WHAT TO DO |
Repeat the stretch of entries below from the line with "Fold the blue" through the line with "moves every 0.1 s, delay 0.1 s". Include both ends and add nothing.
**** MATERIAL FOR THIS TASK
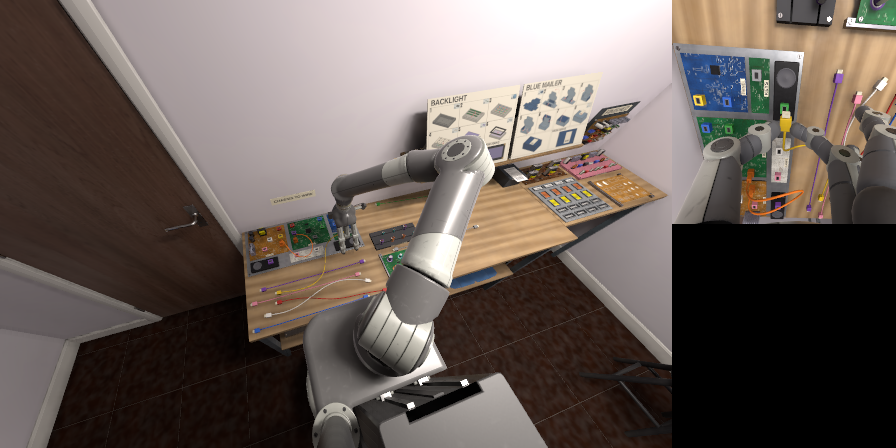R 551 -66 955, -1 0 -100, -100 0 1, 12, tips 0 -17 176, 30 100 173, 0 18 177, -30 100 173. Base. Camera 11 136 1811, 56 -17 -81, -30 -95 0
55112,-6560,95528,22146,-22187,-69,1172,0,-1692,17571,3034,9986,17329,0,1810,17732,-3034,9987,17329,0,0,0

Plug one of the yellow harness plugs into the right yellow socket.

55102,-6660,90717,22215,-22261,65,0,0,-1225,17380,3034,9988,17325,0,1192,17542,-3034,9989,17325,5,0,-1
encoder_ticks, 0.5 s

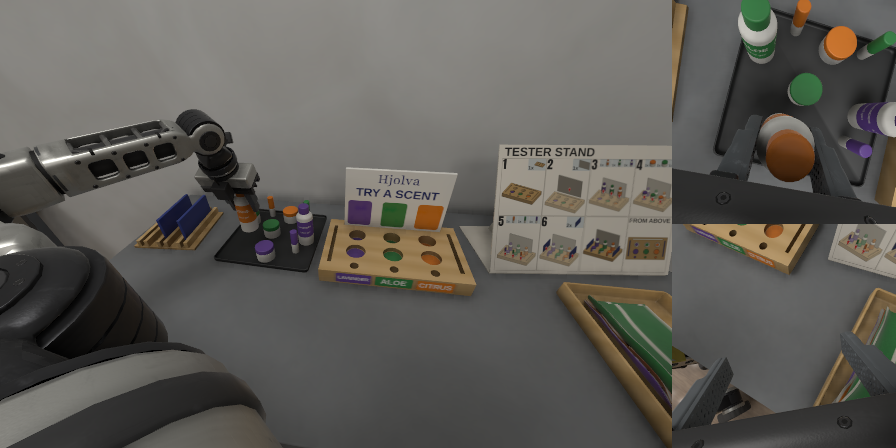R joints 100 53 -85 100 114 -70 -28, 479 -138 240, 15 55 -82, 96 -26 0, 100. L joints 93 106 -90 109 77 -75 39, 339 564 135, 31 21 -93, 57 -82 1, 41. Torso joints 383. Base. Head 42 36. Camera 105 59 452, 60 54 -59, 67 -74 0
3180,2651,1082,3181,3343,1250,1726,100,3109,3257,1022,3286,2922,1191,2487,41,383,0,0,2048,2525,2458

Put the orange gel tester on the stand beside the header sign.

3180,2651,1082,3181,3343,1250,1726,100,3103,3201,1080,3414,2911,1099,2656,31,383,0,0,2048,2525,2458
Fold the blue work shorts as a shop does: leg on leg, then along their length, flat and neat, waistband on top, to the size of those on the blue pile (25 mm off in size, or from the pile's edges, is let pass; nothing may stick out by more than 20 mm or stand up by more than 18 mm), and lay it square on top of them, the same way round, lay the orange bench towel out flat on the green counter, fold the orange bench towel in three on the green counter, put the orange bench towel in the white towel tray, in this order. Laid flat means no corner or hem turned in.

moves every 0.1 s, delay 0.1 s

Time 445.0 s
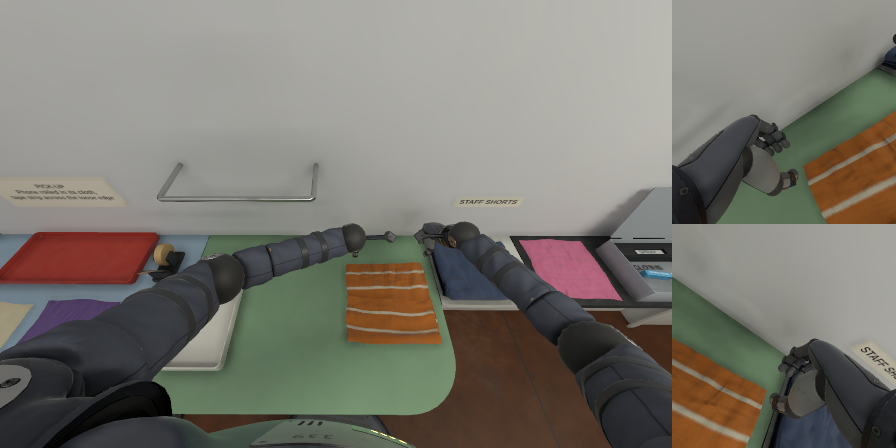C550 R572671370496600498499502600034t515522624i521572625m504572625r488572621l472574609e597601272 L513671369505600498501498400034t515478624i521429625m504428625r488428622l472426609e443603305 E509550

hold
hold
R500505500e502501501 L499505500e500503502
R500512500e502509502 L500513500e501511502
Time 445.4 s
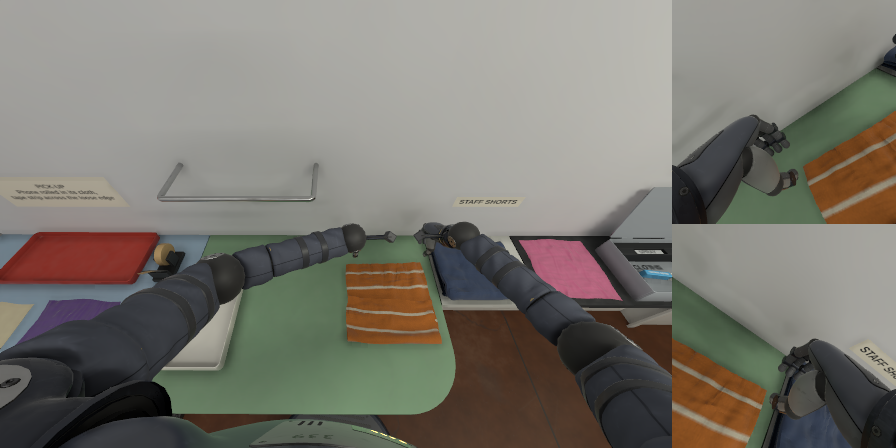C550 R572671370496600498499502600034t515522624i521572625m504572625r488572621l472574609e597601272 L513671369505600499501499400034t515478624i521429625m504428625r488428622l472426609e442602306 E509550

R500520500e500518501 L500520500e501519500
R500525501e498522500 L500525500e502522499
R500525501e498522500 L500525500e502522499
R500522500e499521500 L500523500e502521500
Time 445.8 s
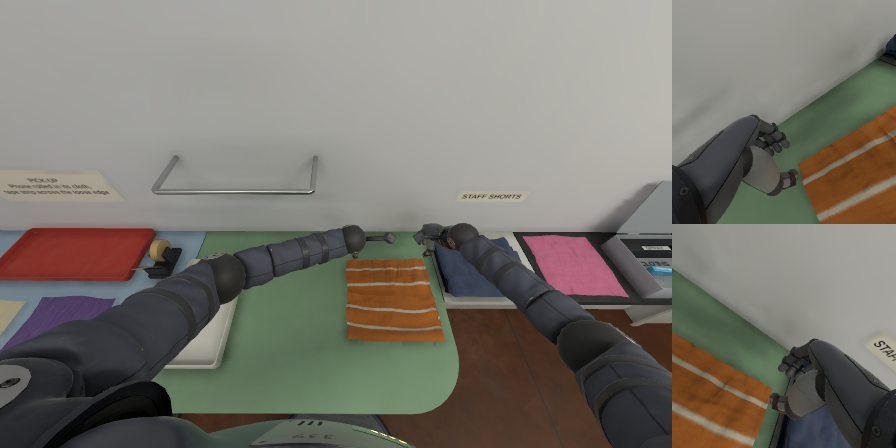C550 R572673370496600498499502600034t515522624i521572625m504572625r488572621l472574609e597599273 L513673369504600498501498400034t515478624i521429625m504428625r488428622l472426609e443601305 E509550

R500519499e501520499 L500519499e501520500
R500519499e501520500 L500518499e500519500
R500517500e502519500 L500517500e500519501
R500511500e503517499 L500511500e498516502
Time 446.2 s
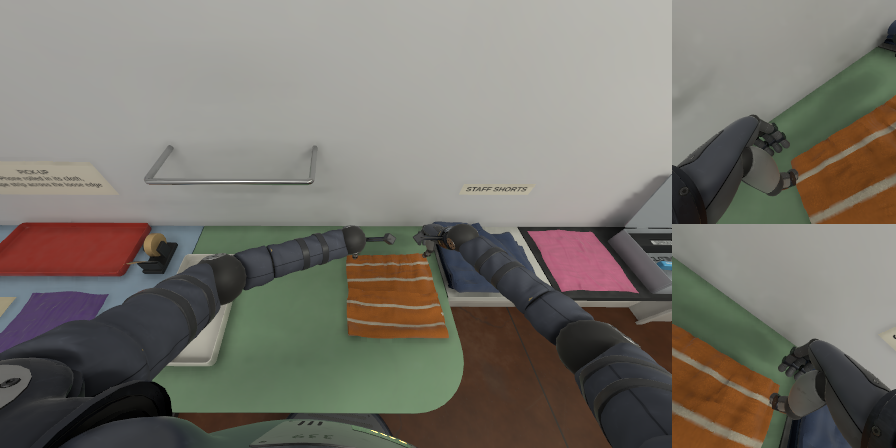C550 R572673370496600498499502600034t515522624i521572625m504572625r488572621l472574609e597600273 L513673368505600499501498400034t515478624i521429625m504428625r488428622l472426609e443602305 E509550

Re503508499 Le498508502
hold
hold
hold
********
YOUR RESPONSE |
Fold the blue work shorts as a shop does: leg on leg, then along their length, flat and neat, waistband on top, to the size of those on the blue pile (25 mm off in size, or from the pile's edges, is let pass; nothing may stick out by more than 20 mm or stand up by more than 18 mm), and lay it square on top of them, the same way round, lay the orange bench towel out flat on the green counter, fold the orange bench towel in three on the green counter, put the orange bench towel in the white towel tray, in this order. Laid flat means no corner or hem turned in.

moves every 0.1 s, delay 0.1 s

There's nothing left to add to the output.